In the end, they had to order in artisanal perfumes made by other perfumiers. The ones Elena had made wouldn’t be ready for a few months. Absolue wasn’t going to get by on talcs, creams and soaps, so they’d decided to sell products made elsewhere but still of the highest quality. The bouquets were simple, all designed around seasons and moods. And the customers loved them. The important thing was that every fragrance was made using natural substances. The trendy perfume world full of glitz, glamour and synthetic products was extraordinary in many ways, but it wasn’t for Elena Rossini. She was sure of that now.
“Are you ready?”
Elena had just closed the perfumery and was sitting on one of the sofas. “Yes. More than ready.”

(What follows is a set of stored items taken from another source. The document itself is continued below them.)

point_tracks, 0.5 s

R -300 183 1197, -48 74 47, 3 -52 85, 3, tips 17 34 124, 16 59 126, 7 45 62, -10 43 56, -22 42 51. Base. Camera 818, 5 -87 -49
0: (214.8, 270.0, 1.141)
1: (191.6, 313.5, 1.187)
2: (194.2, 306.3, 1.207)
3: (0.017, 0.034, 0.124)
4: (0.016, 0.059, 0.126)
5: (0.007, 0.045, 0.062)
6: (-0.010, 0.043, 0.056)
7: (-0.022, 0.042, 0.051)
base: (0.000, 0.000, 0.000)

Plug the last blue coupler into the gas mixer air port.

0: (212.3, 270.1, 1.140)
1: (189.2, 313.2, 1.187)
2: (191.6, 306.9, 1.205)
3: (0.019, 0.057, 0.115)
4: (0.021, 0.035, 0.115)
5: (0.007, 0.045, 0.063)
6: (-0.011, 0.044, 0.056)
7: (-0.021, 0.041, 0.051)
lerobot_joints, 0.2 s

Cail helped her put on her heavy coat. “It’s getting too small for you,” he noted.
“I need to buy something else. Nothing fits me anymore,” Elena acknowledged, stroking the swell of her belly.
Going outside was like walking into a block of ice.
“This cold is ridiculous.” She shivered.
Cail put an arm around her and pulled her toward him. “It’ll pass, you’ll see.”
“How do you do it? I mean, look at you! You’re wearing a jacket—open, by the way—and what’s under there? A sweater? What kind of wool is it made of to keep you that warm?” She was indignant.